Lyn raised her eyebrows and didn’t comment. “How was Maddie today?”

“Dreadful.” Maxine waved a dismissive hand. “I wanted to ask you something. How do you and your sisters feel about us being back together now?”

“Um,” said Lyn. She wasn’t ready for the question. Her mind was feeling pleasantly stimulated by her day’s work. Her new assistant wanted to introduce a “Frequent Brekkie Buyer” program. She was very professional and not annoyingly enthusiastic, but quite funny and nice. Actually, Lyn thought, she was probably going to be a new friend. It had been years since she’d made a new friend—it was a little bit like falling in love, except without the stress.

“At Christmas lunch when you went off in a huff,” began Maxine.

It felt like centuries had been and gone since Christmas.

“It was a very stressful day,” said Lyn. “I thought my head was going to explode. I shouldn’t have reacted like that. Sorry.”

Maxine looked irritated. “No, don’t say sorry. Tell me what you felt. I don’t think we do enough of that in this family.”

“Are you kidding? I think we do far too much of that in our family!”

“I meant in a calm, rational way.”

“All right.”

Lyn lowered her voice. She could hear Frank whistling “Rhinestone Cowboy” in the kitchen, accompanied by clattering pots.

“I always thought that Dad treated you badly,” she said quietly.

“Speak up! He can’t hear a thing! He gets deafer every day.”

“Dad treated you badly. I remember. So, when he made his announcement, I just felt—”

Maxine interrupted her, and Lyn smiled into her teacup.

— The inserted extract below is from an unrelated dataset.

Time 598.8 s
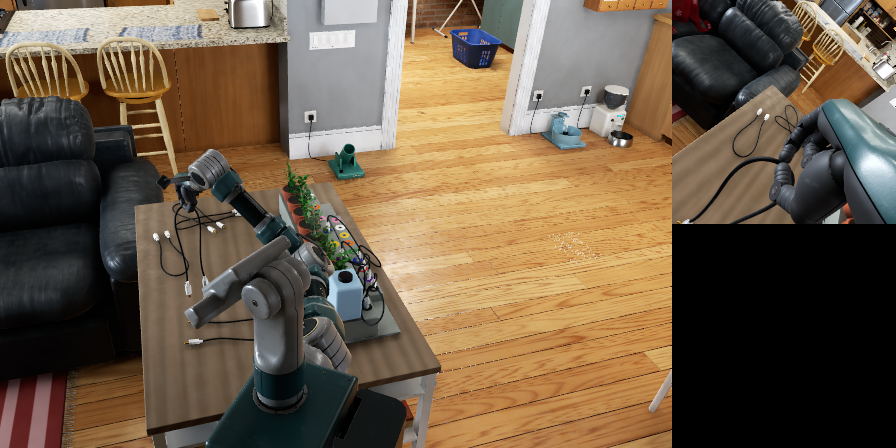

“He did treat me badly. I treated him quite badly too. But we were different people! That’s what you girls don’t understand! Do you remember when I was seeing that orthodontist? He admitted that he’d been dreadful to his ex-wife. I didn’t care! He was an extremely uninteresting man, as you know, so that was the end of that, but my point is that when I think about Frank’s ex-wife, she seems like a stranger! I don’t think about her as being me! He has mistakes in his past. I have mistakes in mine. The fact that we actually are each other’s mistakes is irrelevant!”